Unit 2 Transformer Failure in 2010 Results in Oil Spill and 2012 NYS DEC Fine

In November 2010 a failure of Indian Point unit 2’s main electrical transformer resulted in a spill of transformer oil into the ground beneath the transformer with some of the oil reaching the Hudson River. Beneath the main transformer sits a containment moat designed to capture and hold transformer oil that could be spilled during a failure. The moat has a concrete and bedrock base and walls and is filled with stone. A flaw in the original construction of the moat, previous to Entergy’s ownership, allowed oil to pass through a gap in the moat.

We since replaced the transformer and repaired a gap in the seal of the moat to help contain possible future oil spillage. We have also added eight pump-out casings to the moat system that will help prevent oil from flowing out of the moat; previously there were two.

Indian Point has multiple transformers on site to change electrical voltage for transmission to external customers or for use onsite. The main transformer changes voltage for transmitting electricity offsite.
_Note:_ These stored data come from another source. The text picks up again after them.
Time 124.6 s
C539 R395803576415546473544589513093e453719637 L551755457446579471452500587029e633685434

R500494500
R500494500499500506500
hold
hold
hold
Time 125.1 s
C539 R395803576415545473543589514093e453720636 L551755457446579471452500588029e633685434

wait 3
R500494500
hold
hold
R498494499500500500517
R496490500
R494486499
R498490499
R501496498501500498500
In March 2012, Entergy and the DEC agreed to a Consent Order that directed us to pay a $1.2 million penalty for the oil release to the environment.

A previously unidentified gap in a section of the underground moat wall that adjoins the base of the nearby turbine building allowed transformer oil to flow into the ground beneath the turbine building, and eventually to the discharge canal and river.
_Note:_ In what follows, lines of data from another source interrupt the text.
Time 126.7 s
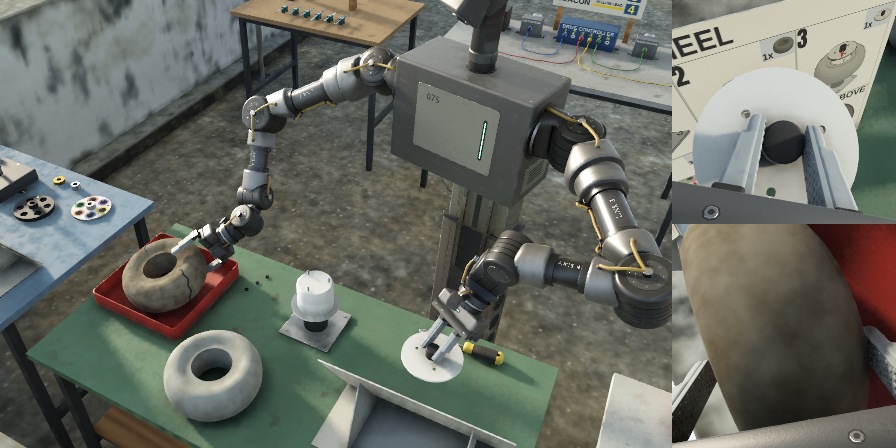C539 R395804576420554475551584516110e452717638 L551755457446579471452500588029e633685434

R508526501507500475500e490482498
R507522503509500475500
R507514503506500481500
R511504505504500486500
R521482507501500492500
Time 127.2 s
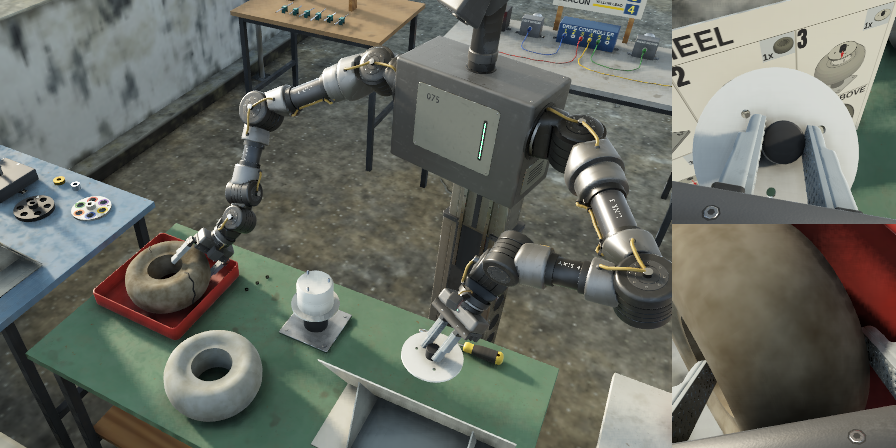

About 11,000 gallons of the 19,600 gallons of oil contained in the transformer before its failure were recovered from the transformer and the surrounding underground moat containment system. About 8,600 gallons of oil flowed into a sub basement and ground beneath the turbine building and moat with some reaching the plant’s discharge canal and river.

Transformer Failure and
Resulting oil spill
Click for enlarged view.

Within hours of the transformer failure, environmental mitigation crews were onsite to assess the oil spill and remove and process the oil.

Transformer oil, unlike diesel or crude oil, is clear and light. The oil in the failed transformer contained no PCBs (polychlorinated biphenyls) and its spillage resulted in little or no quantifiable adverse consequence to the environment.
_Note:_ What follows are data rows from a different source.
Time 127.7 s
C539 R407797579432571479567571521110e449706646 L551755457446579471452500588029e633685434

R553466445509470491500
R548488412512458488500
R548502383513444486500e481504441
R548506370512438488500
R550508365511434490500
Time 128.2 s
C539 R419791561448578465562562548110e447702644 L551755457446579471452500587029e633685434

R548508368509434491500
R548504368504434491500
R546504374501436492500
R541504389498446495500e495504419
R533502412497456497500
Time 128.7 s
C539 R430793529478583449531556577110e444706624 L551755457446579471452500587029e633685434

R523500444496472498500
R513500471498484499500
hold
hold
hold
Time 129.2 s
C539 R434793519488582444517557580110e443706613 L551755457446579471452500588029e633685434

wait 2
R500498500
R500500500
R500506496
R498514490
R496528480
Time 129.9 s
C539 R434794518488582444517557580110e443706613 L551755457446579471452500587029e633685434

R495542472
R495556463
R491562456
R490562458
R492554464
We believe, however, that any spill of transformer oil to the environment is not in accordance with our standards and have moved aggressively to eliminate the potential for a recurrence of oil spillage to the environment.

To help ensure there are no future transformer failures at Indian Point, we have proactively replaced part of a similar transformer manufactured by the same company and of the same manufacturing vintage as the one that caused the 2010 failure. The cause of the transformer failure was determined to be a manufacturing or design defect. We have reviewed and reaffirmed that our transformer safety monitoring regimen conforms to industry and manufacturer recommended programs.

Replaced transformer and
transformer moat repairs
Click for enlarged view.

Entergy has fully cooperated with the DEC throughout and agreed to pay $1.2 million, with half the money to benefit an environmental stewardship project to be identified by Entergy.

We take our commitment to the environment seriously and accept full responsibility for transformer oil reaching the ground and river.

Next Steps

Entergy continues working with the DEC to ensure the provisions in the Consent Order are met, that possible spills in the below-ground moats associated with site transformers are captured and appropriate measures are taken to mitigate the effects of potential oil spills.

Entergy continues inspections of all moats on site in accordance with provisions in the Consent Order.